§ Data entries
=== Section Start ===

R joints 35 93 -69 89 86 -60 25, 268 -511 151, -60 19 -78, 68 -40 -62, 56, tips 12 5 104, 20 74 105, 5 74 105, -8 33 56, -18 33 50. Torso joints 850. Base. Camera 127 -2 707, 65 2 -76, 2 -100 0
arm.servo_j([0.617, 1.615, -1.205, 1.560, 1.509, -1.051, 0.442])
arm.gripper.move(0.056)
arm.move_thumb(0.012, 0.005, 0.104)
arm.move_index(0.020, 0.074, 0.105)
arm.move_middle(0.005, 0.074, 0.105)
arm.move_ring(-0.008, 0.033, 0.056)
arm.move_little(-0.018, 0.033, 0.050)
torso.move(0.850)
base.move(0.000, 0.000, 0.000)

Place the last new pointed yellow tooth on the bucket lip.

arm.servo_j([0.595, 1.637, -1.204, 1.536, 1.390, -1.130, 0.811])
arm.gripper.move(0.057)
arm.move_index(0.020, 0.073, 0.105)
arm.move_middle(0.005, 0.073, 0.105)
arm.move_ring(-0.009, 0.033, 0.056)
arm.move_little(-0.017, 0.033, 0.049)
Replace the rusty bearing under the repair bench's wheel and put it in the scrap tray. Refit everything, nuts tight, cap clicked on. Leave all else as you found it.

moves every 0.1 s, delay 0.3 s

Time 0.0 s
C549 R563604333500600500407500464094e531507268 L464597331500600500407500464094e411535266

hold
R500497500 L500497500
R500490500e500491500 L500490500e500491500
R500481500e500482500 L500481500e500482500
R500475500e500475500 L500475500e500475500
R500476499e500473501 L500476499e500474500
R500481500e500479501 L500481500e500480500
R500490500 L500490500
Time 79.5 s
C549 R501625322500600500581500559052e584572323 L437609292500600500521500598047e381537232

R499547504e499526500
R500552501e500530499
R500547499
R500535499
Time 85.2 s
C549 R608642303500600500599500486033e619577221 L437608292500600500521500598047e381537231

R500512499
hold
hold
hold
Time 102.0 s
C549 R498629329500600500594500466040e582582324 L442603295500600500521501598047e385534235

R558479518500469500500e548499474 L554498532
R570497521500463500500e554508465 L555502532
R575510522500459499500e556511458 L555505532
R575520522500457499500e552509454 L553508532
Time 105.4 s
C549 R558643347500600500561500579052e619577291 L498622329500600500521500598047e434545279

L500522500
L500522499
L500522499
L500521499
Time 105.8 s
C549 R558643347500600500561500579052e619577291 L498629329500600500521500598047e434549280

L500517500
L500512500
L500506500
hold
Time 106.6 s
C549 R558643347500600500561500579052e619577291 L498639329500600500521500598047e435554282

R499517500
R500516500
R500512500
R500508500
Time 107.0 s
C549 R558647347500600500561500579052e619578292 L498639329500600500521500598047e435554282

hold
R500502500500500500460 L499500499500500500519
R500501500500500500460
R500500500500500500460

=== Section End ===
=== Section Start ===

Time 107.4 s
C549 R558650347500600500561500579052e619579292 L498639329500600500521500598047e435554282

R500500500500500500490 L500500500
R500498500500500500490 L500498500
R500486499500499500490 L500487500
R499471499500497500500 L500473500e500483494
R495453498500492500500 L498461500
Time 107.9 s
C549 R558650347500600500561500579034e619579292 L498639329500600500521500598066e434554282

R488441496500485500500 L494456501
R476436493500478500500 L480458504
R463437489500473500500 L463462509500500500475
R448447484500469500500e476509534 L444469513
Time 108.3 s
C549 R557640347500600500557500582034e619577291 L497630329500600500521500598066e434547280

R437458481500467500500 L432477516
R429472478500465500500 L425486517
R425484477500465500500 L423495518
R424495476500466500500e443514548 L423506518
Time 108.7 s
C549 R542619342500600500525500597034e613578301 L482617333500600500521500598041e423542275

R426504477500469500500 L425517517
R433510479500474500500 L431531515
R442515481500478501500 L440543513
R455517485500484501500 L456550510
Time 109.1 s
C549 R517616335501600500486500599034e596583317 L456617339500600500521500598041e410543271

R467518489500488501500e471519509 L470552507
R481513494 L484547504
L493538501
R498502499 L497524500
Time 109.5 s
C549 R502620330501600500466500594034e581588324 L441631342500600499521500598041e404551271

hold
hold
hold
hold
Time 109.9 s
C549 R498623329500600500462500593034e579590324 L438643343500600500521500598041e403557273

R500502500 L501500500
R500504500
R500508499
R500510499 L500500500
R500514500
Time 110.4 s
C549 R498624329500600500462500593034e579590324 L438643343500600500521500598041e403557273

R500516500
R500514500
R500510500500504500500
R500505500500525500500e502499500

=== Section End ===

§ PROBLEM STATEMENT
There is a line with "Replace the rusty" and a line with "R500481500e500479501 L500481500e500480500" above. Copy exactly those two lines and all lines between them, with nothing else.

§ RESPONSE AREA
Replace the rusty bearing under the repair bench's wheel and put it in the scrap tray. Refit everything, nuts tight, cap clicked on. Leave all else as you found it.

moves every 0.1 s, delay 0.3 s

Time 0.0 s
C549 R563604333500600500407500464094e531507268 L464597331500600500407500464094e411535266

hold
R500497500 L500497500
R500490500e500491500 L500490500e500491500
R500481500e500482500 L500481500e500482500
R500475500e500475500 L500475500e500475500
R500476499e500473501 L500476499e500474500
R500481500e500479501 L500481500e500480500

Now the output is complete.